Some of the foods were mostly fat, like cheese cubes. Others were mostly carbs — think white bread or sugary candy. And some combined fat and processed carbohydrates — chocolate chip cookies, for instance.

The volunteers' brains were scanned as they decided how much to bid for reach snack.

“Participants are willing to pay more for fat plus carbohydrate compared with equally familiar, liked, and caloric fat or carbohydrate foods,” they wrote.

The brain regions that were the most active in making these assessments were “reward” areas including the dorsal striatum and mediodorsal thalamus.

"It one of the first studies to show that our modern foods, processed foods, are different. They are affecting our physiology differently," Small said.

They also asked their volunteers to estimate how many calories were in the foods offered.

“Our participants were very accurate at estimating calories from fat and very poor at estimating calories from carbohydrate," Small said.

Modern life can confuse the human brain, which evolved when people had to forage for food and rarely ate different foods together at the same meal, the researchers noted.
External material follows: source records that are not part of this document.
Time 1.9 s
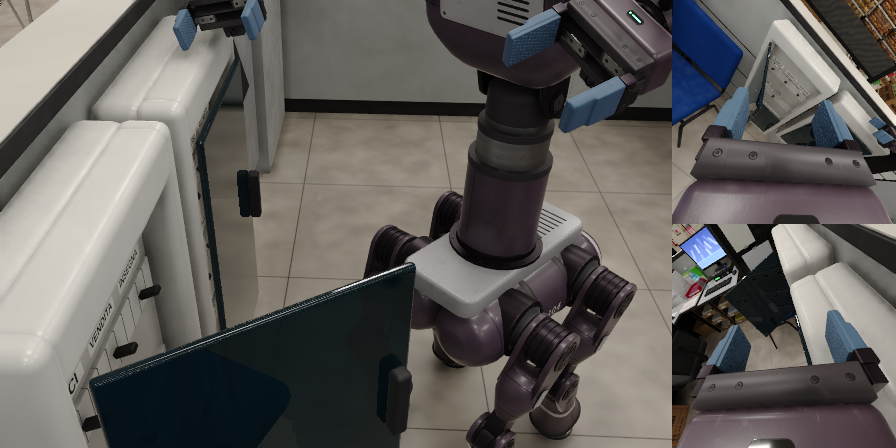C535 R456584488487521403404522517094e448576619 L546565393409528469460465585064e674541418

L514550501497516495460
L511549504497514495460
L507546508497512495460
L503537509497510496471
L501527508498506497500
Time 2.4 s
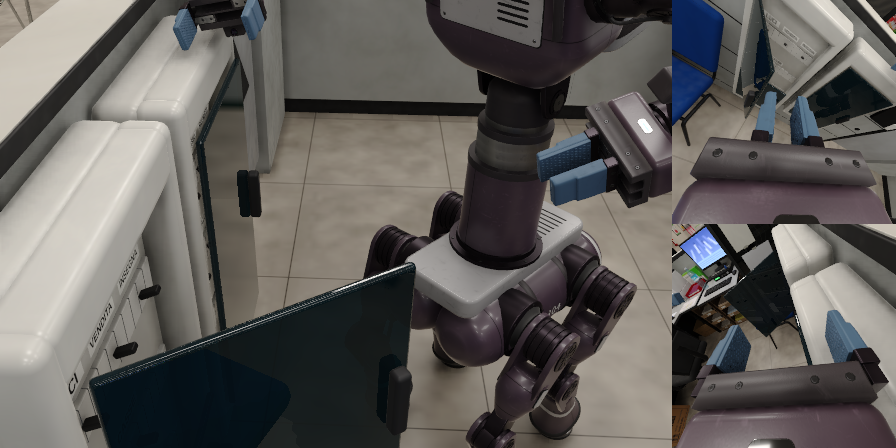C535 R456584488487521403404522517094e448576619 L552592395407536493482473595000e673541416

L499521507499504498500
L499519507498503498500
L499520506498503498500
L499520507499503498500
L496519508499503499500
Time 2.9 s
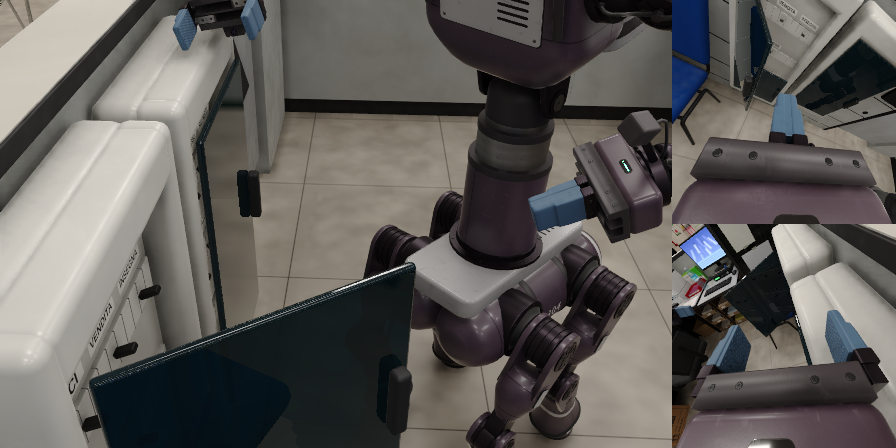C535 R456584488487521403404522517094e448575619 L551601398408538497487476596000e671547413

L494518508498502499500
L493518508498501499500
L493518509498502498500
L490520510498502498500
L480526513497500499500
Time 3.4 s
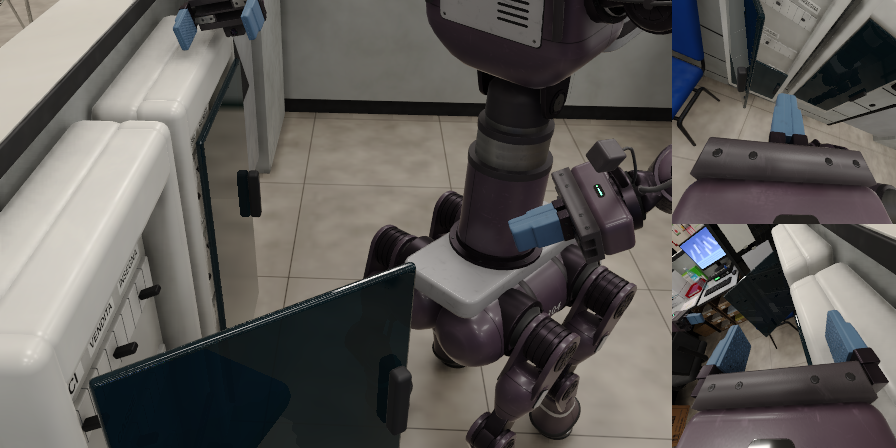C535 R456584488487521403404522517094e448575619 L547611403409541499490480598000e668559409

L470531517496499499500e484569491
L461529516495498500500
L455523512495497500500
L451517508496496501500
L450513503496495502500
“The modern food environment proffers up nutrients in doses and combinations that do not exist in nature,” they wrote.

“This contrasts sharply with our ancestors’ diet composed mostly of woody plants and raw animal meat.”

There is no natural equivalent of a doughnut or a burger, for example.

Combining fat and carbs may overstimulate the brain’s reward mechanism much in the same way as drugs of abuse do, the researchers said.

"It's not a conscious response," Small said. "It's not pleasure, so what is it? It is an unconscious signal."

That may explain why it's so hard to resist the foods that are bad for us, she said. "Foods in the modern environment trick those (brain) circuits," Small said.